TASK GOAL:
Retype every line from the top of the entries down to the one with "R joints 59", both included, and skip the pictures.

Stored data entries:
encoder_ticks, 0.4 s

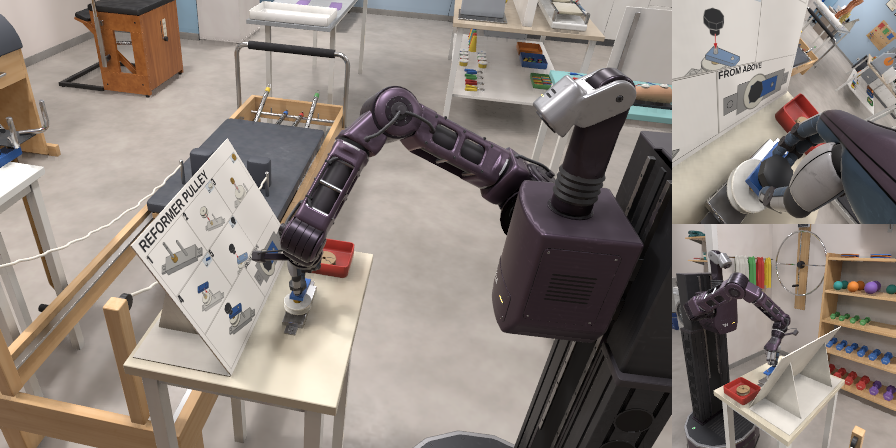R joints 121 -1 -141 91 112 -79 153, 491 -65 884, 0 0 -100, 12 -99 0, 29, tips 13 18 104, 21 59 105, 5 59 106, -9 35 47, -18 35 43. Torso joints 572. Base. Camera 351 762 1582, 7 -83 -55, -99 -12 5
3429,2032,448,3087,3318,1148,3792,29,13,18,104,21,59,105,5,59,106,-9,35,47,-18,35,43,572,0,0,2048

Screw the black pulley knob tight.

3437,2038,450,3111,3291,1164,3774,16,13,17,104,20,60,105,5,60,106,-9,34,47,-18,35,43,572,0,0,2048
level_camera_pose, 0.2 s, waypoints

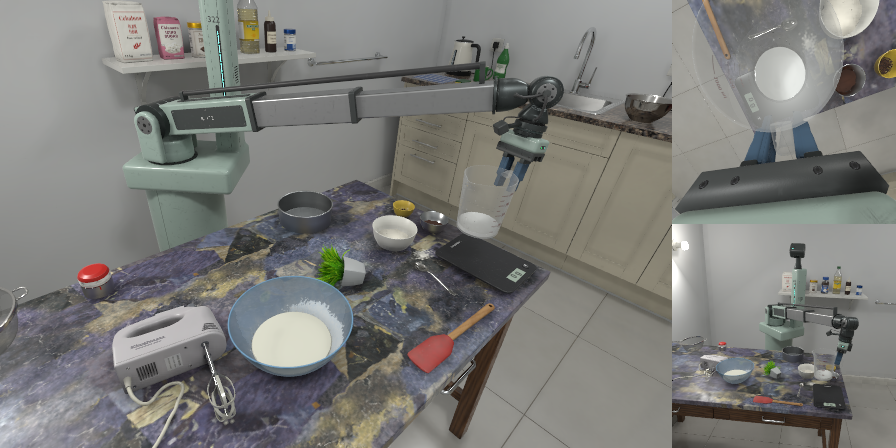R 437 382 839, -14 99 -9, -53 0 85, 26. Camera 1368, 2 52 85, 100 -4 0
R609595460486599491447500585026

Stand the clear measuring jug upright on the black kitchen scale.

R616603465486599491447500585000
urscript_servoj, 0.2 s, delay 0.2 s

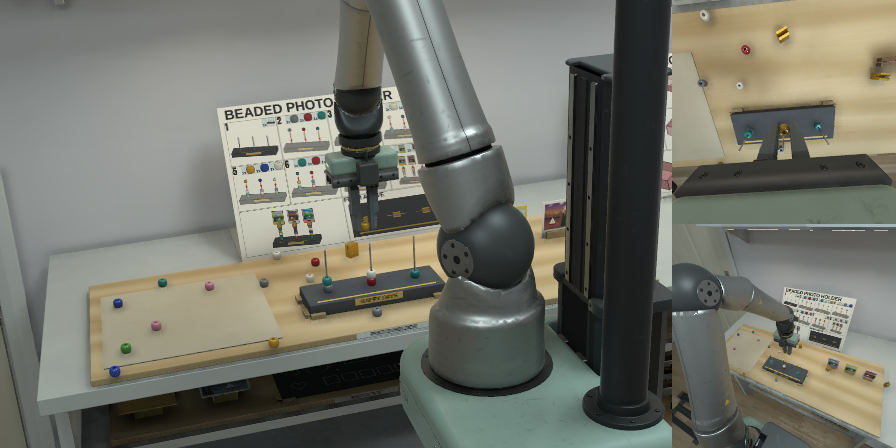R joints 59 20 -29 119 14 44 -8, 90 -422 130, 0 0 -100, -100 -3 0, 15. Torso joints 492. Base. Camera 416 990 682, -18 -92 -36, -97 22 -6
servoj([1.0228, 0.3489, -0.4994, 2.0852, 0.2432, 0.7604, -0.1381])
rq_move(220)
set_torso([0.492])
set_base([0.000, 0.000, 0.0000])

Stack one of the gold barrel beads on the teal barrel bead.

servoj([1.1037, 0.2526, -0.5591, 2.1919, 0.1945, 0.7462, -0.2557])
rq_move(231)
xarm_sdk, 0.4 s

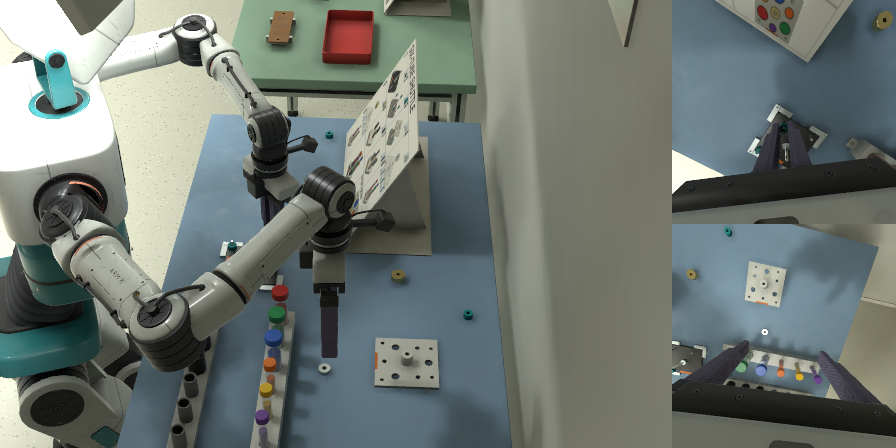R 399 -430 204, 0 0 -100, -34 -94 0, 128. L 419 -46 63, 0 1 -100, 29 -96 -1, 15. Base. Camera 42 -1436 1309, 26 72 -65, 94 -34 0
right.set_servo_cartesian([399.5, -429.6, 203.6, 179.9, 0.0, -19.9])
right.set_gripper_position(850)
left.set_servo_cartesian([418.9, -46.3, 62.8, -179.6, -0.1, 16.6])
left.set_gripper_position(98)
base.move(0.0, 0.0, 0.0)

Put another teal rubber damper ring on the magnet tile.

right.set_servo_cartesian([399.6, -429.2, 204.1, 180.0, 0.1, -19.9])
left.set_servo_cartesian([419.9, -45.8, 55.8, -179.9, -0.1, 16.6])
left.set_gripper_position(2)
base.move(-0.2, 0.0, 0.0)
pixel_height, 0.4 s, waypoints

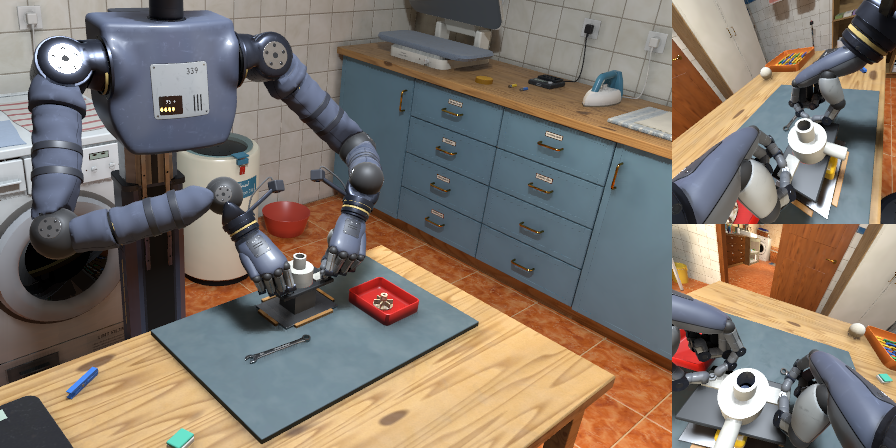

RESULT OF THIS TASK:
encoder_ticks, 0.4 s

R joints 121 -1 -141 91 112 -79 153, 491 -65 884, 0 0 -100, 12 -99 0, 29, tips 13 18 104, 21 59 105, 5 59 106, -9 35 47, -18 35 43. Torso joints 572. Base. Camera 351 762 1582, 7 -83 -55, -99 -12 5
3429,2032,448,3087,3318,1148,3792,29,13,18,104,21,59,105,5,59,106,-9,35,47,-18,35,43,572,0,0,2048

Screw the black pulley knob tight.

3437,2038,450,3111,3291,1164,3774,16,13,17,104,20,60,105,5,60,106,-9,34,47,-18,35,43,572,0,0,2048
level_camera_pose, 0.2 s, waypoints

R 437 382 839, -14 99 -9, -53 0 85, 26. Camera 1368, 2 52 85, 100 -4 0
R609595460486599491447500585026

Stand the clear measuring jug upright on the black kitchen scale.

R616603465486599491447500585000
urscript_servoj, 0.2 s, delay 0.2 s

R joints 59 20 -29 119 14 44 -8, 90 -422 130, 0 0 -100, -100 -3 0, 15. Torso joints 492. Base. Camera 416 990 682, -18 -92 -36, -97 22 -6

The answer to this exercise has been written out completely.